The activities of loyalist terror squads in the greater Lisburn, Lagan Valley area over the last four years have been exposed recently by a local Sinn Fein councillor in a detailed dossier. The list details over 70 serious incidents including gun, petrol and pipe-bomb attacks, arson and murder. Nine Catholic churches have been repeatedly targeted, as have Catholic businesses, many of which have been forced to close following repeated intimidation. In November 2003, a series of sectarian attacks against Catholics socialising in Lisburn City culminated in the murder of James McMahon. No one has ever been charged with the crime. Lisburn City is now effectively a no-go area for Catholics.

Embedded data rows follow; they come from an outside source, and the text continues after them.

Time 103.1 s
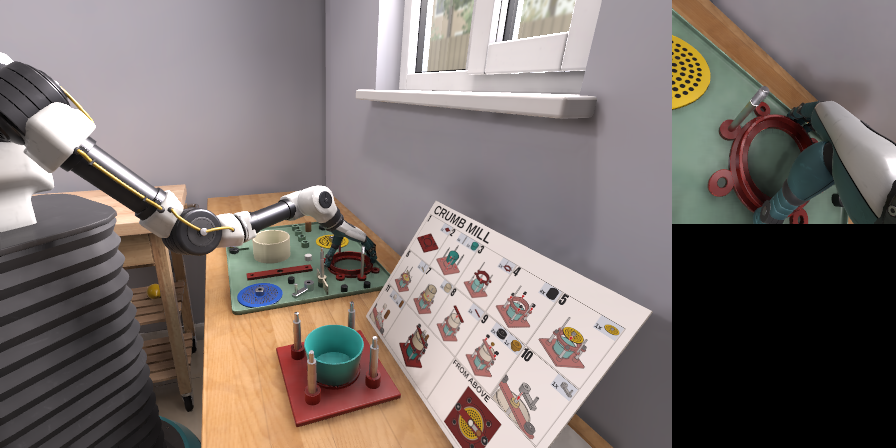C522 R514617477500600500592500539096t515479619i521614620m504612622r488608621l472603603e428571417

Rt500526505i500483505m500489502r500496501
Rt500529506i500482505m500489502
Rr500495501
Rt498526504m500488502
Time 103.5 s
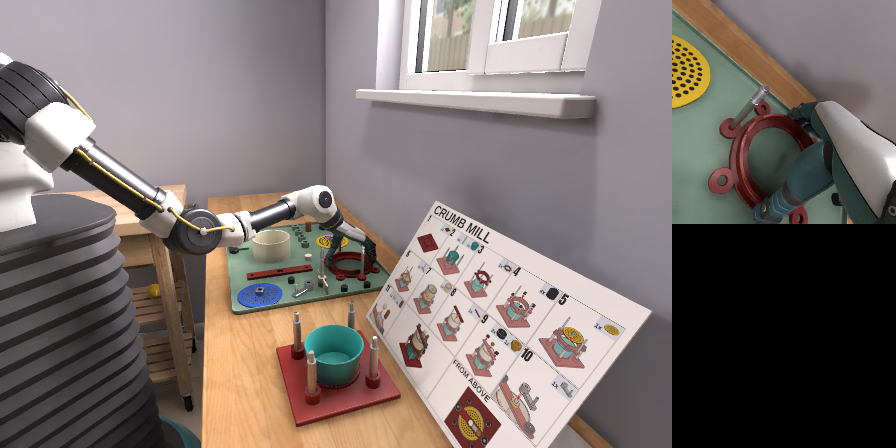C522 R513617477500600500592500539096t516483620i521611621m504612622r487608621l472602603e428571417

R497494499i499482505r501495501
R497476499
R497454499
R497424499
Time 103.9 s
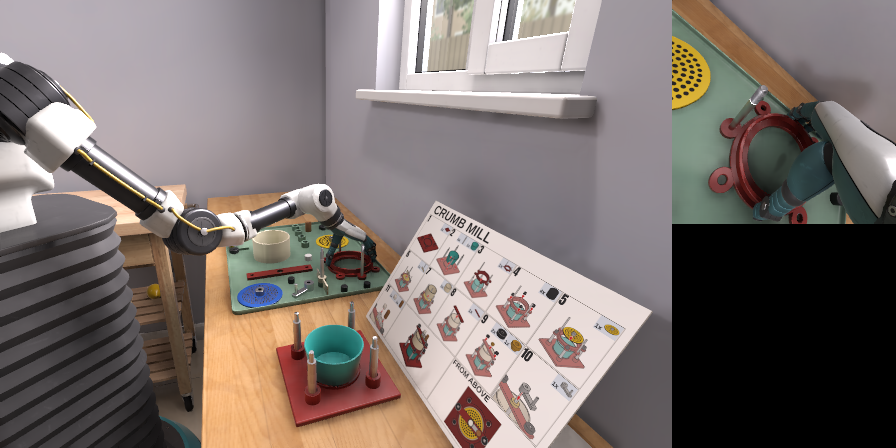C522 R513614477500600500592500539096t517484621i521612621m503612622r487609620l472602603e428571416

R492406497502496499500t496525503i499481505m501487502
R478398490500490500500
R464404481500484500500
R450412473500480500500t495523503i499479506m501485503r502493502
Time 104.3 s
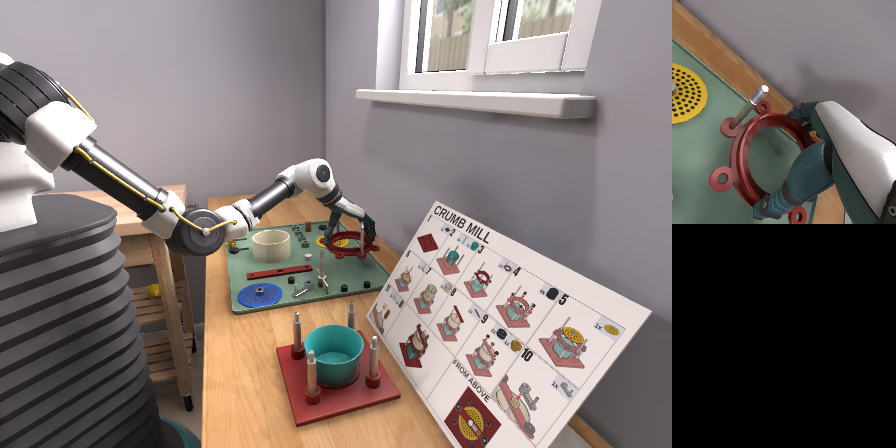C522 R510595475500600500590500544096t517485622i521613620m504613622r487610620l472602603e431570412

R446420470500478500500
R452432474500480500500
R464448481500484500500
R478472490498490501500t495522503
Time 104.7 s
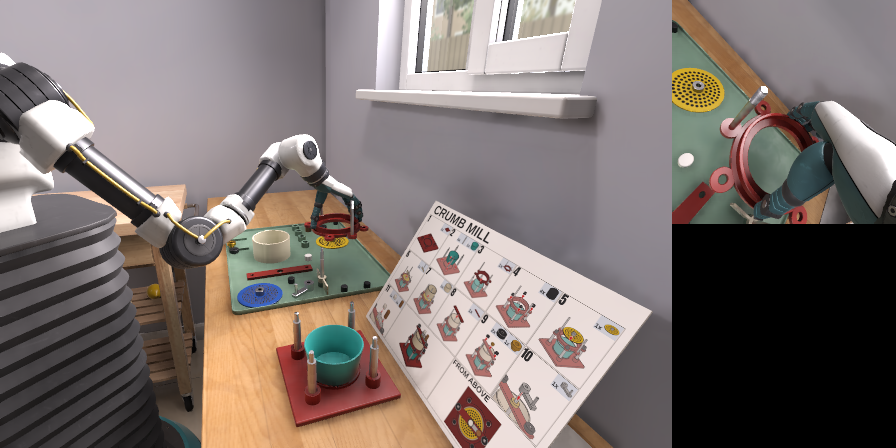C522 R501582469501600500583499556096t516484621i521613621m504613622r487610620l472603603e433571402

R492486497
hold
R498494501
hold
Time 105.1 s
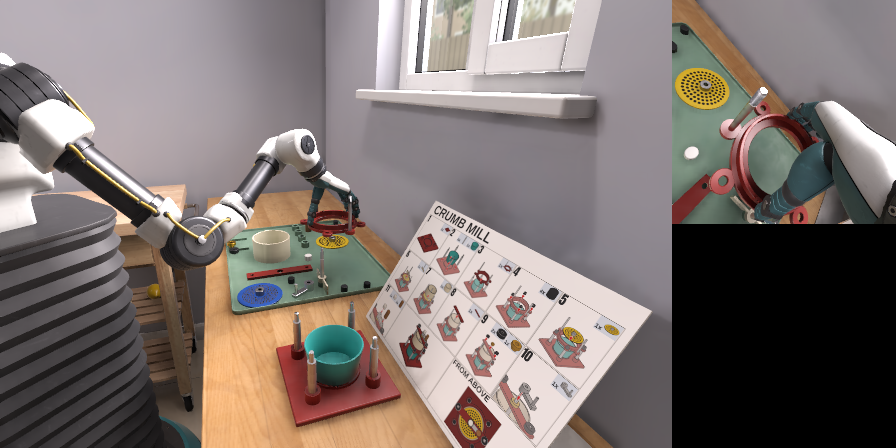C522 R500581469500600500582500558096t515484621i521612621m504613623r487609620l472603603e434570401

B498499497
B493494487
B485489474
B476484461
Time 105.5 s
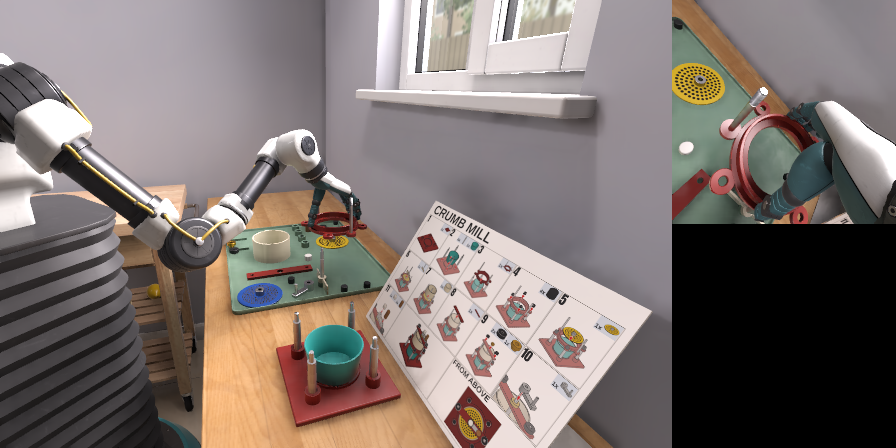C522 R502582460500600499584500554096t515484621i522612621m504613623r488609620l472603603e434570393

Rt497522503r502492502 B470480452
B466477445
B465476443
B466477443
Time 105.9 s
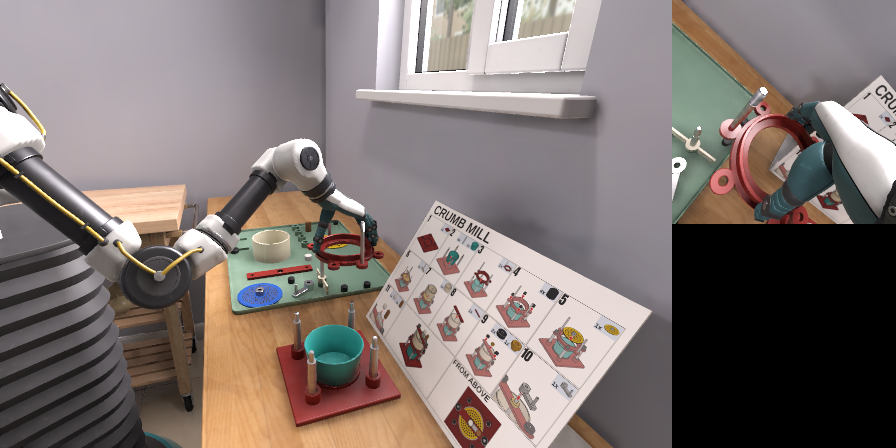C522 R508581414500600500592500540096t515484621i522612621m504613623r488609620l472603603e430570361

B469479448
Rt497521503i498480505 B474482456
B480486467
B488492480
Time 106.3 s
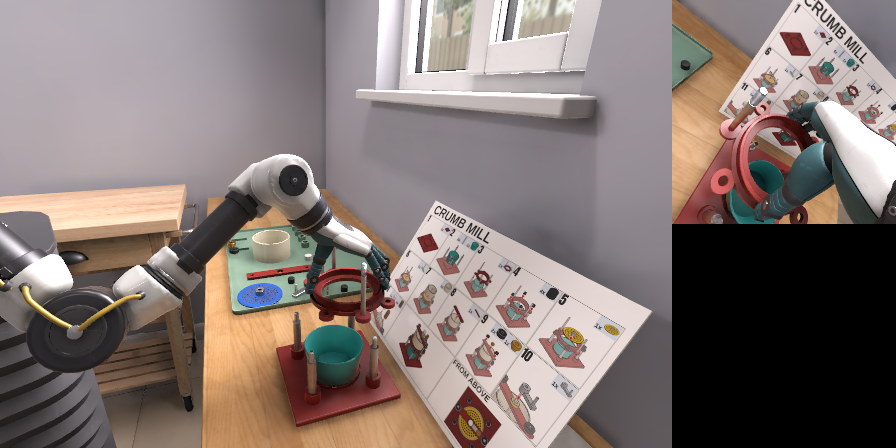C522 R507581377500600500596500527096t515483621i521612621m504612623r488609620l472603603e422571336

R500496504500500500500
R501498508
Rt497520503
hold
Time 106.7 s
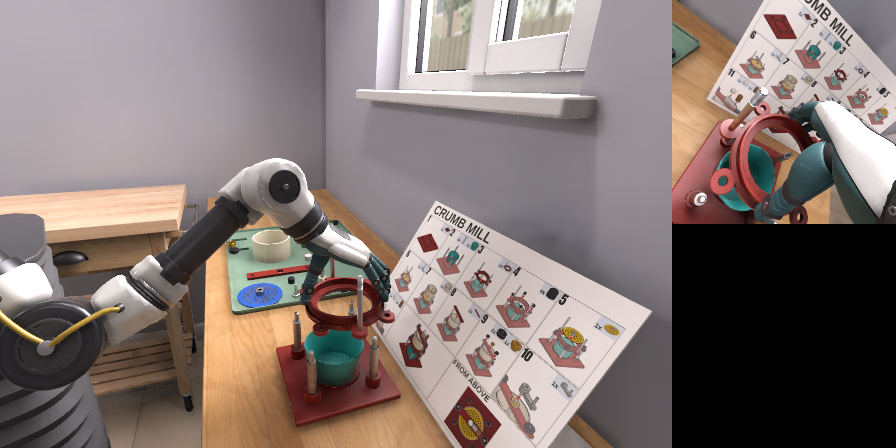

The leadership of the Unionist community has been silent about these attacks, and there has been little activity from the re-branded RUC, the Police Service of Northern Ireland. The Lisburn and Larne examples are far from isolated incidents. In Newtownabbey the situation has been even worse. Since the signing of the Good Friday Agreement there have been six killings carried out by loyalist death squads. A campaign against Catholics in the South Antrim area peaked during the summer of 2002 when over 60 families were forced to flee their homes following loyalist attacks – but these are not deemed news worthy.
Northern Ireland is a sectarian statelet which cannot be reformed. Discrimination and sectarian violence are inextricably linked. In a damning indictment of the widespread institutionalised sectarian nature of the Six Counties a statistical breakdown of the Newtownabbey council workforce revealed that 88.5% is Protestant while 11.5% are Catholic. The promise of the Good Friday Agreement to provide equality and peace for the nationalist people is being exposed as a sham.
There is now growing friction within the nationalist community over the concessions that are being made to support the Good Friday Agreement. Two councillors, Martin Cunningham and John Kelly, recently resigned from Sinn Fein in protest at the lack of democracy and debate over party policy. These resignations came at a time of increased pressure on Sinn Fein. In February the media was filled with coverage of an alleged IRA attack on leading dissident Republican Bobby Tohill in Belfast on 20 February. Whatever the truth of these reports it is inevitable that the Republican movement will come under pressures from within its constituency over the lack of political progress.